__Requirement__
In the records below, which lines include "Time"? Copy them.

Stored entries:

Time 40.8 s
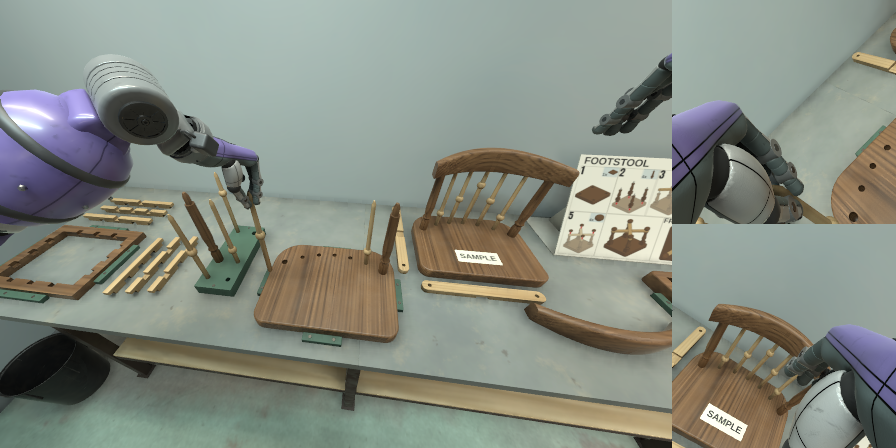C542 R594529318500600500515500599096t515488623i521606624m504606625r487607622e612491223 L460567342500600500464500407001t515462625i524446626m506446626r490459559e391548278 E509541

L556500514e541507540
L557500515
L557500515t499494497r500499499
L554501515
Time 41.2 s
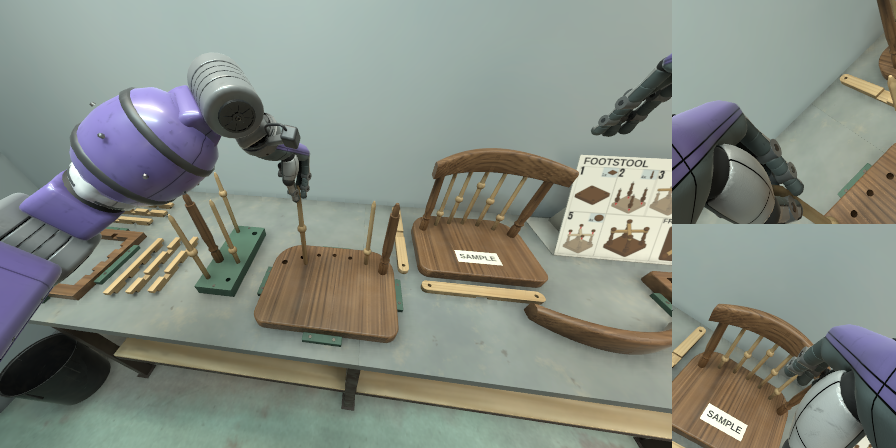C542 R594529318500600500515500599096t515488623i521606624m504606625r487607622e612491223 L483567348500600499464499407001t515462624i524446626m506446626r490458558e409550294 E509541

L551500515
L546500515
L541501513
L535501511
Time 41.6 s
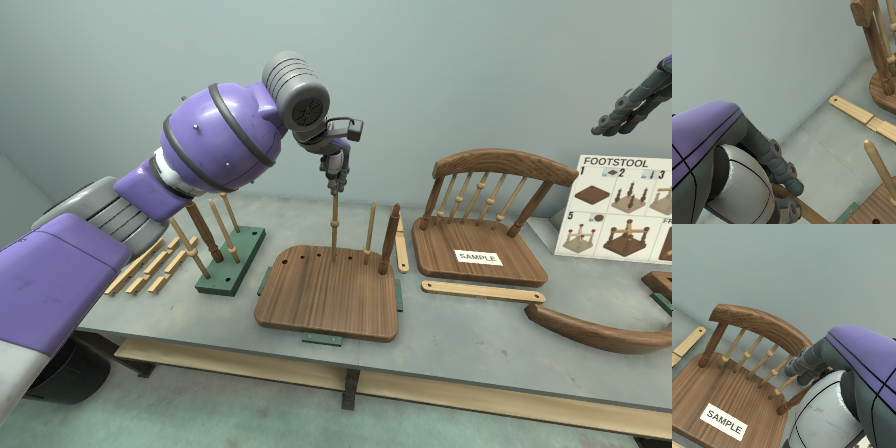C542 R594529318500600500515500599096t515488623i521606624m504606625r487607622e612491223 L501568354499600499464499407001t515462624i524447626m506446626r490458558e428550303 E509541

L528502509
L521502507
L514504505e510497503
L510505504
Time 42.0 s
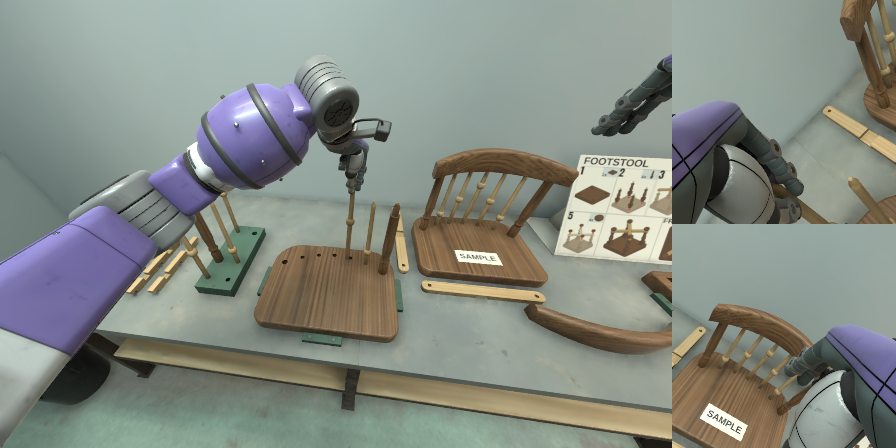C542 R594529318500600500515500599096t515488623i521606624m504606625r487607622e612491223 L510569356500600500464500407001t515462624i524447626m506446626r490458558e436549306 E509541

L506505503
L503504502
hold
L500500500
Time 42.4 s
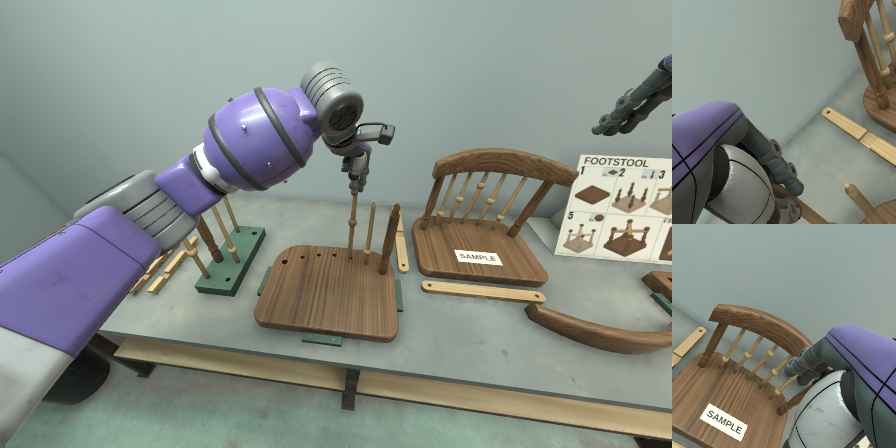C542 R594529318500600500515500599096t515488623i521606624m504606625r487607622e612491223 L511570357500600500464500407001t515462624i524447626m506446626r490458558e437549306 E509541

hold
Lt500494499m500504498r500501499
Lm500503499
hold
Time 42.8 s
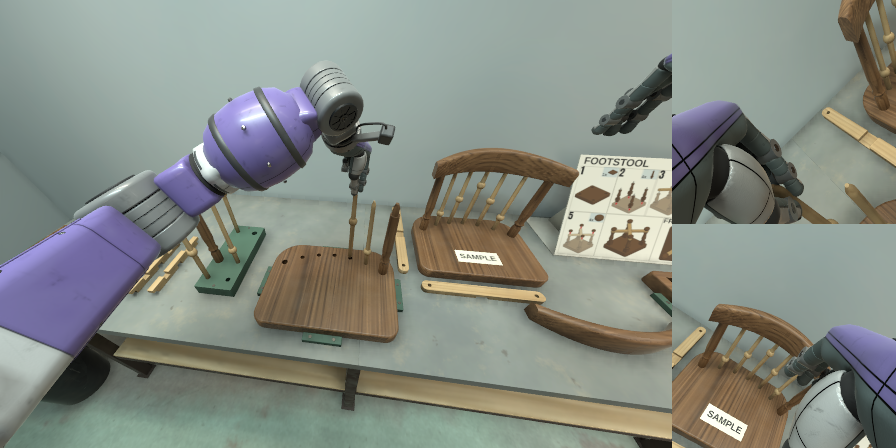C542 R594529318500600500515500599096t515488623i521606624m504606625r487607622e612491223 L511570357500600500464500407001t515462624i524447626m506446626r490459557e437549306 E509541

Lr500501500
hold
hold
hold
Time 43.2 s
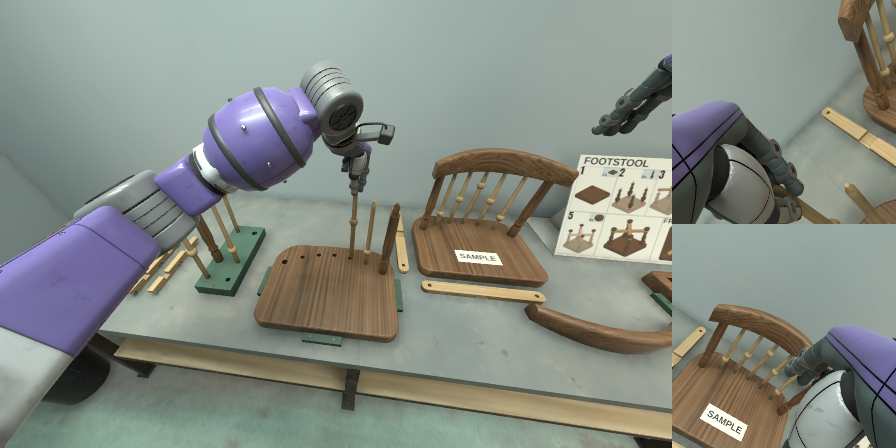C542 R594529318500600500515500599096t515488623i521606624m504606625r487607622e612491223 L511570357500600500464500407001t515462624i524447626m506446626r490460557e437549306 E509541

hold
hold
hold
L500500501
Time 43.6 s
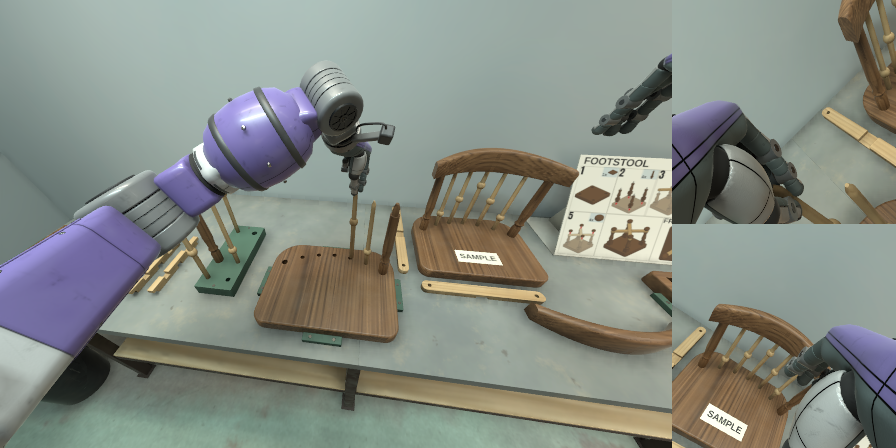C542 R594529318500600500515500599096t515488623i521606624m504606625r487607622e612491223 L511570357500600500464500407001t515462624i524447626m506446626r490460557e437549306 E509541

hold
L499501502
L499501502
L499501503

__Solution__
Time 40.8 s
Time 41.2 s
Time 41.6 s
Time 42.0 s
Time 42.4 s
Time 42.8 s
Time 43.2 s
Time 43.6 s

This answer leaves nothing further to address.